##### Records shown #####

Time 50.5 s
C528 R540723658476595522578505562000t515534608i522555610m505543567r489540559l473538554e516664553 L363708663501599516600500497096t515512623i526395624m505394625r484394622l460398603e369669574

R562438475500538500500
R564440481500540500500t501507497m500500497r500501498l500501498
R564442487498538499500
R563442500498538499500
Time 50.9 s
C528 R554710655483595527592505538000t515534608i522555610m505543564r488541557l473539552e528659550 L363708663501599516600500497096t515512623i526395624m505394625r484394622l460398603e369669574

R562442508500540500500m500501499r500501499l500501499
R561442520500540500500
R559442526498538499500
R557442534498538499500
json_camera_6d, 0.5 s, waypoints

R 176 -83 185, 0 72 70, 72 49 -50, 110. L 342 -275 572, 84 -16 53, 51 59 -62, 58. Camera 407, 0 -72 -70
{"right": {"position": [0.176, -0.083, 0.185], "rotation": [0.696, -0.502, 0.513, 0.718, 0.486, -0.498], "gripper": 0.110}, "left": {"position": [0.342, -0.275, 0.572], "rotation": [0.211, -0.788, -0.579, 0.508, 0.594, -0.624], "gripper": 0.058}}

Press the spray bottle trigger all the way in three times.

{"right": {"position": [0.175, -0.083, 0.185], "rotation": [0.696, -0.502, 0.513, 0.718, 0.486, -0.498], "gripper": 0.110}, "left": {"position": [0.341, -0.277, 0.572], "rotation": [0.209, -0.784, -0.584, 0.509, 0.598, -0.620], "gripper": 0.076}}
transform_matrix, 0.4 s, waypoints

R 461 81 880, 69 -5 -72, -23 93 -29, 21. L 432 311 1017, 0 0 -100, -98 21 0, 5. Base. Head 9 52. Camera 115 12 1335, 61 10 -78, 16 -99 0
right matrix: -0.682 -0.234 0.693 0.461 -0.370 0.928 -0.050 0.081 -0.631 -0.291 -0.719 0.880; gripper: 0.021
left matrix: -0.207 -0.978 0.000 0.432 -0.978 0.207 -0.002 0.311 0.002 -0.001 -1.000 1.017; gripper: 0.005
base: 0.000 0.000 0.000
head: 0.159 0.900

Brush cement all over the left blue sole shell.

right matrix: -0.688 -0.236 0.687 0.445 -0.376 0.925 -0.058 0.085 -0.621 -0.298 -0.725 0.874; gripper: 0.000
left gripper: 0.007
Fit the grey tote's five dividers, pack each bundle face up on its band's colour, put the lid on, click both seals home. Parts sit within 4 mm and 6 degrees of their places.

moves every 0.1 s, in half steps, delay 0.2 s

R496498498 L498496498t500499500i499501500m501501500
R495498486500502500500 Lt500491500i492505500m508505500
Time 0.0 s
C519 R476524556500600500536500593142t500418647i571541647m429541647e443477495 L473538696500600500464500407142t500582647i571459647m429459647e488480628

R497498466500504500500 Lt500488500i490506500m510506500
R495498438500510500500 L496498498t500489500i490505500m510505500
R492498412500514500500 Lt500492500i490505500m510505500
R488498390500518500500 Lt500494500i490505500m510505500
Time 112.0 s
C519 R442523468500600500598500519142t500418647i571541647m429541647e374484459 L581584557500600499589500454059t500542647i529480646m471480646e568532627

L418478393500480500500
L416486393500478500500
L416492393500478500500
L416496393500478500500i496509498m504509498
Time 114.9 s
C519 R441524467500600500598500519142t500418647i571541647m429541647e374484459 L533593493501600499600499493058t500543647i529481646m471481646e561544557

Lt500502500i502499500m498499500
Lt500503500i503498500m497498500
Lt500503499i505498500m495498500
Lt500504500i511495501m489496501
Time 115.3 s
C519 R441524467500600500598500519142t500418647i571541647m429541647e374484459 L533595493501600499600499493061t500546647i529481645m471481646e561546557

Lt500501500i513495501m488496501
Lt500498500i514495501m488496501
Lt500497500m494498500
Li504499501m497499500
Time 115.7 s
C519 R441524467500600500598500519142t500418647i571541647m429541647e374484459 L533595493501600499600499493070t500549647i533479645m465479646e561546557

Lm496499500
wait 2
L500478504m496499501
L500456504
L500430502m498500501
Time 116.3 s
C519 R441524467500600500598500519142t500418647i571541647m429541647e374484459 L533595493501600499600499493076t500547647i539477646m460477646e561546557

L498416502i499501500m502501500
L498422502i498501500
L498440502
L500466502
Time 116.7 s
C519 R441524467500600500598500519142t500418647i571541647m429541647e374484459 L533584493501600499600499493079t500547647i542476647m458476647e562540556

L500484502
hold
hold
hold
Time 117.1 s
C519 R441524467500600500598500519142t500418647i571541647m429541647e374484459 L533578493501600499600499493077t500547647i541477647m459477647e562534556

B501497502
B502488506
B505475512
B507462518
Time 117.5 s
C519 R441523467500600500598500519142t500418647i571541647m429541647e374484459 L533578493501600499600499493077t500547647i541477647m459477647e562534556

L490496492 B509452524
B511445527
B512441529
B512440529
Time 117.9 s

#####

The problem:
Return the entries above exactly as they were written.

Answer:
Time 50.5 s
C528 R540723658476595522578505562000t515534608i522555610m505543567r489540559l473538554e516664553 L363708663501599516600500497096t515512623i526395624m505394625r484394622l460398603e369669574

R562438475500538500500
R564440481500540500500t501507497m500500497r500501498l500501498
R564442487498538499500
R563442500498538499500
Time 50.9 s
C528 R554710655483595527592505538000t515534608i522555610m505543564r488541557l473539552e528659550 L363708663501599516600500497096t515512623i526395624m505394625r484394622l460398603e369669574

R562442508500540500500m500501499r500501499l500501499
R561442520500540500500
R559442526498538499500
R557442534498538499500
json_camera_6d, 0.5 s, waypoints

R 176 -83 185, 0 72 70, 72 49 -50, 110. L 342 -275 572, 84 -16 53, 51 59 -62, 58. Camera 407, 0 -72 -70
{"right": {"position": [0.176, -0.083, 0.185], "rotation": [0.696, -0.502, 0.513, 0.718, 0.486, -0.498], "gripper": 0.110}, "left": {"position": [0.342, -0.275, 0.572], "rotation": [0.211, -0.788, -0.579, 0.508, 0.594, -0.624], "gripper": 0.058}}

Press the spray bottle trigger all the way in three times.

{"right": {"position": [0.175, -0.083, 0.185], "rotation": [0.696, -0.502, 0.513, 0.718, 0.486, -0.498], "gripper": 0.110}, "left": {"position": [0.341, -0.277, 0.572], "rotation": [0.209, -0.784, -0.584, 0.509, 0.598, -0.620], "gripper": 0.076}}
transform_matrix, 0.4 s, waypoints

R 461 81 880, 69 -5 -72, -23 93 -29, 21. L 432 311 1017, 0 0 -100, -98 21 0, 5. Base. Head 9 52. Camera 115 12 1335, 61 10 -78, 16 -99 0
right matrix: -0.682 -0.234 0.693 0.461 -0.370 0.928 -0.050 0.081 -0.631 -0.291 -0.719 0.880; gripper: 0.021
left matrix: -0.207 -0.978 0.000 0.432 -0.978 0.207 -0.002 0.311 0.002 -0.001 -1.000 1.017; gripper: 0.005
base: 0.000 0.000 0.000
head: 0.159 0.900

Brush cement all over the left blue sole shell.

right matrix: -0.688 -0.236 0.687 0.445 -0.376 0.925 -0.058 0.085 -0.621 -0.298 -0.725 0.874; gripper: 0.000
left gripper: 0.007
Fit the grey tote's five dividers, pack each bundle face up on its band's colour, put the lid on, click both seals home. Parts sit within 4 mm and 6 degrees of their places.

moves every 0.1 s, in half steps, delay 0.2 s

R496498498 L498496498t500499500i499501500m501501500
R495498486500502500500 Lt500491500i492505500m508505500
Time 0.0 s
C519 R476524556500600500536500593142t500418647i571541647m429541647e443477495 L473538696500600500464500407142t500582647i571459647m429459647e488480628

R497498466500504500500 Lt500488500i490506500m510506500
R495498438500510500500 L496498498t500489500i490505500m510505500
R492498412500514500500 Lt500492500i490505500m510505500
R488498390500518500500 Lt500494500i490505500m510505500
Time 112.0 s
C519 R442523468500600500598500519142t500418647i571541647m429541647e374484459 L581584557500600499589500454059t500542647i529480646m471480646e568532627

L418478393500480500500
L416486393500478500500
L416492393500478500500
L416496393500478500500i496509498m504509498
Time 114.9 s
C519 R441524467500600500598500519142t500418647i571541647m429541647e374484459 L533593493501600499600499493058t500543647i529481646m471481646e561544557

Lt500502500i502499500m498499500
Lt500503500i503498500m497498500
Lt500503499i505498500m495498500
Lt500504500i511495501m489496501
Time 115.3 s
C519 R441524467500600500598500519142t500418647i571541647m429541647e374484459 L533595493501600499600499493061t500546647i529481645m471481646e561546557

Lt500501500i513495501m488496501
Lt500498500i514495501m488496501
Lt500497500m494498500
Li504499501m497499500
Time 115.7 s
C519 R441524467500600500598500519142t500418647i571541647m429541647e374484459 L533595493501600499600499493070t500549647i533479645m465479646e561546557

Lm496499500
wait 2
L500478504m496499501
L500456504
L500430502m498500501
Time 116.3 s
C519 R441524467500600500598500519142t500418647i571541647m429541647e374484459 L533595493501600499600499493076t500547647i539477646m460477646e561546557

L498416502i499501500m502501500
L498422502i498501500
L498440502
L500466502
Time 116.7 s
C519 R441524467500600500598500519142t500418647i571541647m429541647e374484459 L533584493501600499600499493079t500547647i542476647m458476647e562540556

L500484502
hold
hold
hold
Time 117.1 s
C519 R441524467500600500598500519142t500418647i571541647m429541647e374484459 L533578493501600499600499493077t500547647i541477647m459477647e562534556

B501497502
B502488506
B505475512
B507462518
Time 117.5 s
C519 R441523467500600500598500519142t500418647i571541647m429541647e374484459 L533578493501600499600499493077t500547647i541477647m459477647e562534556

L490496492 B509452524
B511445527
B512441529
B512440529
Time 117.9 s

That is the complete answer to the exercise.